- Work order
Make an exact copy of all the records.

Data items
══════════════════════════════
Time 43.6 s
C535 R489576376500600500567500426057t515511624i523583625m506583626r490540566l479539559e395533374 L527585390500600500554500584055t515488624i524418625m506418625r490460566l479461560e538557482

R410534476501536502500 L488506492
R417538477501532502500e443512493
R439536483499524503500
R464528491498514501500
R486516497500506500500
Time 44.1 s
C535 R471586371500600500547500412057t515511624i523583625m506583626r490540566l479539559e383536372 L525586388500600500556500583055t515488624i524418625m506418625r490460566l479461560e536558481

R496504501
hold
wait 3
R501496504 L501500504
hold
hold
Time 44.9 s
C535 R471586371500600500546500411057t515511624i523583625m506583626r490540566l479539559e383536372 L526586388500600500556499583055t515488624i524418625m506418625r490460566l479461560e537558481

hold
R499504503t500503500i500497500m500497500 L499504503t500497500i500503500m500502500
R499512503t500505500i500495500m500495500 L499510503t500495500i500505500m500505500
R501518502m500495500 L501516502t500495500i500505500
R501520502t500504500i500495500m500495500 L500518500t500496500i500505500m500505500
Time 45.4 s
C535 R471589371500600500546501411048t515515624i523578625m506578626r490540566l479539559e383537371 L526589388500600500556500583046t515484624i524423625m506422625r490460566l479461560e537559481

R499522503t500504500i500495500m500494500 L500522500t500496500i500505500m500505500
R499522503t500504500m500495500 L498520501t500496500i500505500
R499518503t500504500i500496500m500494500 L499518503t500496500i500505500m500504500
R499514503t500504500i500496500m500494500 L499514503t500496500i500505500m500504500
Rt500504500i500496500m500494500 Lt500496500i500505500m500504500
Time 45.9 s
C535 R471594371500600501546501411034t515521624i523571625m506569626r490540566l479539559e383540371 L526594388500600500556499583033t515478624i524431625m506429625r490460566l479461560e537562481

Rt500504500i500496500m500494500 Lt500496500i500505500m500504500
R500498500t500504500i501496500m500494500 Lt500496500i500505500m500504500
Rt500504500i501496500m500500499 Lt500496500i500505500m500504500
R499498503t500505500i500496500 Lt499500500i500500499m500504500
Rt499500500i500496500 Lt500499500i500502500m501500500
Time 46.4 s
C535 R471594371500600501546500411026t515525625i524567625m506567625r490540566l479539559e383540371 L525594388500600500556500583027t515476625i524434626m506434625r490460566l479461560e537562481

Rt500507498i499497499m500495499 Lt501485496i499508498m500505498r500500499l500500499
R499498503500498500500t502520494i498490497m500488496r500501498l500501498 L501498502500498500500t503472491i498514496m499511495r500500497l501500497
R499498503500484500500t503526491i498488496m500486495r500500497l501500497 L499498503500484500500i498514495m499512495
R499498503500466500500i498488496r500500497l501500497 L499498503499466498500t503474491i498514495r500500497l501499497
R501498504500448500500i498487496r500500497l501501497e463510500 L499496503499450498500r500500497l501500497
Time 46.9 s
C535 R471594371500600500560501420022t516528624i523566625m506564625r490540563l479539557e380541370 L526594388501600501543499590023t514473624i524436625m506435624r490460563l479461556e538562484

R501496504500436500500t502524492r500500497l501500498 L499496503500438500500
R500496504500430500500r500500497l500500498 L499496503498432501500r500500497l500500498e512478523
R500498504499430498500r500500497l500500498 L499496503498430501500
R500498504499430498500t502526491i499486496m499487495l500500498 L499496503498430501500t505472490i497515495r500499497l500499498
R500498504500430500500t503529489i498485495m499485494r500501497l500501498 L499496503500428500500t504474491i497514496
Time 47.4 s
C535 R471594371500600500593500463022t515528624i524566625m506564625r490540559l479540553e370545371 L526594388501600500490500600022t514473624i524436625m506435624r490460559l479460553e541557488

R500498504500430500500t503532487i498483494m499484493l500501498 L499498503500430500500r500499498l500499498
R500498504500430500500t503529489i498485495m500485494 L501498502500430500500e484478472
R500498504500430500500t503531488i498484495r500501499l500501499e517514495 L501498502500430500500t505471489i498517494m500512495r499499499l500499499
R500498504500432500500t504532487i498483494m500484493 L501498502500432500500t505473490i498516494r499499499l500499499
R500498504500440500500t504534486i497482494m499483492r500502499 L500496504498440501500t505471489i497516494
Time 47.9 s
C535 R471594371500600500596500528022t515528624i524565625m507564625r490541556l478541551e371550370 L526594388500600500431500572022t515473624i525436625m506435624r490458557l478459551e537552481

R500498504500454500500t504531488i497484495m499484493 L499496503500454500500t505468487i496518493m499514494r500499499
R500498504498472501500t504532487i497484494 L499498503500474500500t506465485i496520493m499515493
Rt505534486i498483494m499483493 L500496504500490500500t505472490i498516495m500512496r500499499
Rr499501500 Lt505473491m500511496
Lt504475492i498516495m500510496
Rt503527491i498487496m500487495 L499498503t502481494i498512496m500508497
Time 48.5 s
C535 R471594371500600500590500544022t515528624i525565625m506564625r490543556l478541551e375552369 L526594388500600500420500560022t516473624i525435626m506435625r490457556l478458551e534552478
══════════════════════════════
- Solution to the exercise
Time 43.6 s
C535 R489576376500600500567500426057t515511624i523583625m506583626r490540566l479539559e395533374 L527585390500600500554500584055t515488624i524418625m506418625r490460566l479461560e538557482

R410534476501536502500 L488506492
R417538477501532502500e443512493
R439536483499524503500
R464528491498514501500
R486516497500506500500
Time 44.1 s
C535 R471586371500600500547500412057t515511624i523583625m506583626r490540566l479539559e383536372 L525586388500600500556500583055t515488624i524418625m506418625r490460566l479461560e536558481

R496504501
hold
wait 3
R501496504 L501500504
hold
hold
Time 44.9 s
C535 R471586371500600500546500411057t515511624i523583625m506583626r490540566l479539559e383536372 L526586388500600500556499583055t515488624i524418625m506418625r490460566l479461560e537558481

hold
R499504503t500503500i500497500m500497500 L499504503t500497500i500503500m500502500
R499512503t500505500i500495500m500495500 L499510503t500495500i500505500m500505500
R501518502m500495500 L501516502t500495500i500505500
R501520502t500504500i500495500m500495500 L500518500t500496500i500505500m500505500
Time 45.4 s
C535 R471589371500600500546501411048t515515624i523578625m506578626r490540566l479539559e383537371 L526589388500600500556500583046t515484624i524423625m506422625r490460566l479461560e537559481

R499522503t500504500i500495500m500494500 L500522500t500496500i500505500m500505500
R499522503t500504500m500495500 L498520501t500496500i500505500
R499518503t500504500i500496500m500494500 L499518503t500496500i500505500m500504500
R499514503t500504500i500496500m500494500 L499514503t500496500i500505500m500504500
Rt500504500i500496500m500494500 Lt500496500i500505500m500504500
Time 45.9 s
C535 R471594371500600501546501411034t515521624i523571625m506569626r490540566l479539559e383540371 L526594388500600500556499583033t515478624i524431625m506429625r490460566l479461560e537562481

Rt500504500i500496500m500494500 Lt500496500i500505500m500504500
R500498500t500504500i501496500m500494500 Lt500496500i500505500m500504500
Rt500504500i501496500m500500499 Lt500496500i500505500m500504500
R499498503t500505500i500496500 Lt499500500i500500499m500504500
Rt499500500i500496500 Lt500499500i500502500m501500500
Time 46.4 s
C535 R471594371500600501546500411026t515525625i524567625m506567625r490540566l479539559e383540371 L525594388500600500556500583027t515476625i524434626m506434625r490460566l479461560e537562481

Rt500507498i499497499m500495499 Lt501485496i499508498m500505498r500500499l500500499
R499498503500498500500t502520494i498490497m500488496r500501498l500501498 L501498502500498500500t503472491i498514496m499511495r500500497l501500497
R499498503500484500500t503526491i498488496m500486495r500500497l501500497 L499498503500484500500i498514495m499512495
R499498503500466500500i498488496r500500497l501500497 L499498503499466498500t503474491i498514495r500500497l501499497
R501498504500448500500i498487496r500500497l501501497e463510500 L499496503499450498500r500500497l501500497
Time 46.9 s
C535 R471594371500600500560501420022t516528624i523566625m506564625r490540563l479539557e380541370 L526594388501600501543499590023t514473624i524436625m506435624r490460563l479461556e538562484

R501496504500436500500t502524492r500500497l501500498 L499496503500438500500
R500496504500430500500r500500497l500500498 L499496503498432501500r500500497l500500498e512478523
R500498504499430498500r500500497l500500498 L499496503498430501500
R500498504499430498500t502526491i499486496m499487495l500500498 L499496503498430501500t505472490i497515495r500499497l500499498
R500498504500430500500t503529489i498485495m499485494r500501497l500501498 L499496503500428500500t504474491i497514496
Time 47.4 s
C535 R471594371500600500593500463022t515528624i524566625m506564625r490540559l479540553e370545371 L526594388501600500490500600022t514473624i524436625m506435624r490460559l479460553e541557488

R500498504500430500500t503532487i498483494m499484493l500501498 L499498503500430500500r500499498l500499498
R500498504500430500500t503529489i498485495m500485494 L501498502500430500500e484478472
R500498504500430500500t503531488i498484495r500501499l500501499e517514495 L501498502500430500500t505471489i498517494m500512495r499499499l500499499
R500498504500432500500t504532487i498483494m500484493 L501498502500432500500t505473490i498516494r499499499l500499499
R500498504500440500500t504534486i497482494m499483492r500502499 L500496504498440501500t505471489i497516494
Time 47.9 s
C535 R471594371500600500596500528022t515528624i524565625m507564625r490541556l478541551e371550370 L526594388500600500431500572022t515473624i525436625m506435624r490458557l478459551e537552481

R500498504500454500500t504531488i497484495m499484493 L499496503500454500500t505468487i496518493m499514494r500499499
R500498504498472501500t504532487i497484494 L499498503500474500500t506465485i496520493m499515493
Rt505534486i498483494m499483493 L500496504500490500500t505472490i498516495m500512496r500499499
Rr499501500 Lt505473491m500511496
Lt504475492i498516495m500510496
Rt503527491i498487496m500487495 L499498503t502481494i498512496m500508497
Time 48.5 s
C535 R471594371500600500590500544022t515528624i525565625m506564625r490543556l478541551e375552369 L526594388500600500420500560022t516473624i525435626m506435625r490457556l478458551e534552478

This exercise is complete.